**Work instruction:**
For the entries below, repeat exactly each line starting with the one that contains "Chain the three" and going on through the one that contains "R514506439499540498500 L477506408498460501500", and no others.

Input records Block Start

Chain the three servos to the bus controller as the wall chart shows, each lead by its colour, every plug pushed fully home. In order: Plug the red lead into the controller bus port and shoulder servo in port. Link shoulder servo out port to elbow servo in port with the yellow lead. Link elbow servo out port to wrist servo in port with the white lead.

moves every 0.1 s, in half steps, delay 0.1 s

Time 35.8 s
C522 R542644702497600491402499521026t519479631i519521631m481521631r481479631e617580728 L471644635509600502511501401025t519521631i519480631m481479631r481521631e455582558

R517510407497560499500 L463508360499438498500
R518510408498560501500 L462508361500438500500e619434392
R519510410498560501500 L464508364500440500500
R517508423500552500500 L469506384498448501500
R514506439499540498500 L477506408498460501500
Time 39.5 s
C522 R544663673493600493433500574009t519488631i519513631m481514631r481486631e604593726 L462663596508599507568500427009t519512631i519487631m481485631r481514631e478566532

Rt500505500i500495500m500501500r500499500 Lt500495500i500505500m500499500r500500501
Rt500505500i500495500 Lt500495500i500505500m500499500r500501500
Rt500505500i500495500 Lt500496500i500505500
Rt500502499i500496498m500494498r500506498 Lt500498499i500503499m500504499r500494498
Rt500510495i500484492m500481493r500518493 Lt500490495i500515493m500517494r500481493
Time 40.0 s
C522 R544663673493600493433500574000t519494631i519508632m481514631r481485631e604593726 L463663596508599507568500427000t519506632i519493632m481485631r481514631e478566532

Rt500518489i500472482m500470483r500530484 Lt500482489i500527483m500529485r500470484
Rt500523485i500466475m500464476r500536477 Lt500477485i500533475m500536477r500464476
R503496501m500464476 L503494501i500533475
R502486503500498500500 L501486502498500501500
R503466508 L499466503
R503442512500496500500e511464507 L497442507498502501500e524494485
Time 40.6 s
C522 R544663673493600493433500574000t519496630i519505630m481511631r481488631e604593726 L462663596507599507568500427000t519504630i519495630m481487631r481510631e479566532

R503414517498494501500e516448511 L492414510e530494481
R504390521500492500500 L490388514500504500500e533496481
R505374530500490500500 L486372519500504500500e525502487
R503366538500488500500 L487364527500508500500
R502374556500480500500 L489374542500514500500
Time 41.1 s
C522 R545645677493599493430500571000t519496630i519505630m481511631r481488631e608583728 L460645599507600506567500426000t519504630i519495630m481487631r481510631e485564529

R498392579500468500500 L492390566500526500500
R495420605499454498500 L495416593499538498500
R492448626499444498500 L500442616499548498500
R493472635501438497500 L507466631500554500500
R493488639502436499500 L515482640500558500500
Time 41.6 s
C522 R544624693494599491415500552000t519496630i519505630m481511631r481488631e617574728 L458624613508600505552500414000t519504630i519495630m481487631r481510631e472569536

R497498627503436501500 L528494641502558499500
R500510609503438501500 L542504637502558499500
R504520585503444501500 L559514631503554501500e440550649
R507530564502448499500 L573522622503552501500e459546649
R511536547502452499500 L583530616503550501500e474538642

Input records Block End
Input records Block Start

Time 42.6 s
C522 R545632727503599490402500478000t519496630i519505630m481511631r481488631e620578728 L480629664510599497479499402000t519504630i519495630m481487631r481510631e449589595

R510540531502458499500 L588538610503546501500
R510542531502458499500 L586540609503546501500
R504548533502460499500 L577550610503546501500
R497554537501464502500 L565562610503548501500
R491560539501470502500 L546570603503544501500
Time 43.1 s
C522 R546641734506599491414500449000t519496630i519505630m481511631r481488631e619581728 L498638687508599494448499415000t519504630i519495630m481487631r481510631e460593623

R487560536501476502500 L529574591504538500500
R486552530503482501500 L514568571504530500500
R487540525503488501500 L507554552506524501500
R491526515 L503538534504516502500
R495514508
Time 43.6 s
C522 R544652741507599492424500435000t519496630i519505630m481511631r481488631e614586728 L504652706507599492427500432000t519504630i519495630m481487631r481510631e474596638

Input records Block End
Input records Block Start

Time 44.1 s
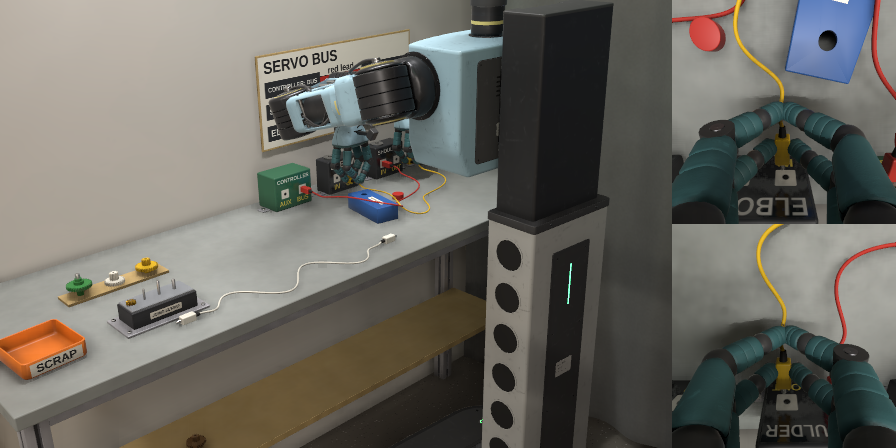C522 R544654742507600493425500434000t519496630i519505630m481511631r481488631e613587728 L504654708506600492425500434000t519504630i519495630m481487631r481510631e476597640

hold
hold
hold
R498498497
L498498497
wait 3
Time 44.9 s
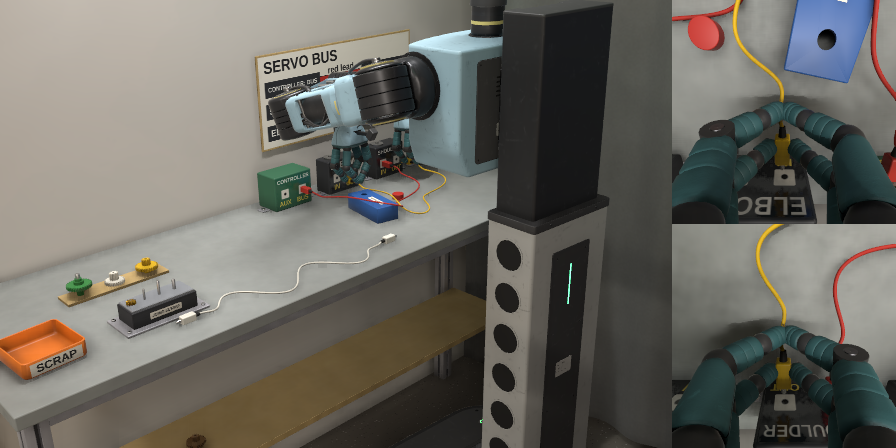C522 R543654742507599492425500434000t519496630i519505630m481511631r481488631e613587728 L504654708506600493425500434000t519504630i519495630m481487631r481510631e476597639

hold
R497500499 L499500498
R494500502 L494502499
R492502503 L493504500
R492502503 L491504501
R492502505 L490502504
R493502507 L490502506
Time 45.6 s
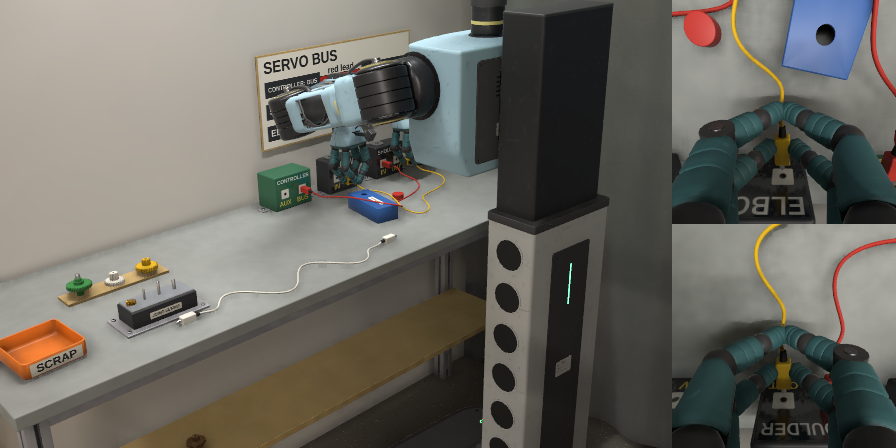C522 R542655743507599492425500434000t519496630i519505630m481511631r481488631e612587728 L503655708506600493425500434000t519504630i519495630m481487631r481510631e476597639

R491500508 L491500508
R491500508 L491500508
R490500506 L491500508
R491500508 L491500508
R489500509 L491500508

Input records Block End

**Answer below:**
Chain the three servos to the bus controller as the wall chart shows, each lead by its colour, every plug pushed fully home. In order: Plug the red lead into the controller bus port and shoulder servo in port. Link shoulder servo out port to elbow servo in port with the yellow lead. Link elbow servo out port to wrist servo in port with the white lead.

moves every 0.1 s, in half steps, delay 0.1 s

Time 35.8 s
C522 R542644702497600491402499521026t519479631i519521631m481521631r481479631e617580728 L471644635509600502511501401025t519521631i519480631m481479631r481521631e455582558

R517510407497560499500 L463508360499438498500
R518510408498560501500 L462508361500438500500e619434392
R519510410498560501500 L464508364500440500500
R517508423500552500500 L469506384498448501500
R514506439499540498500 L477506408498460501500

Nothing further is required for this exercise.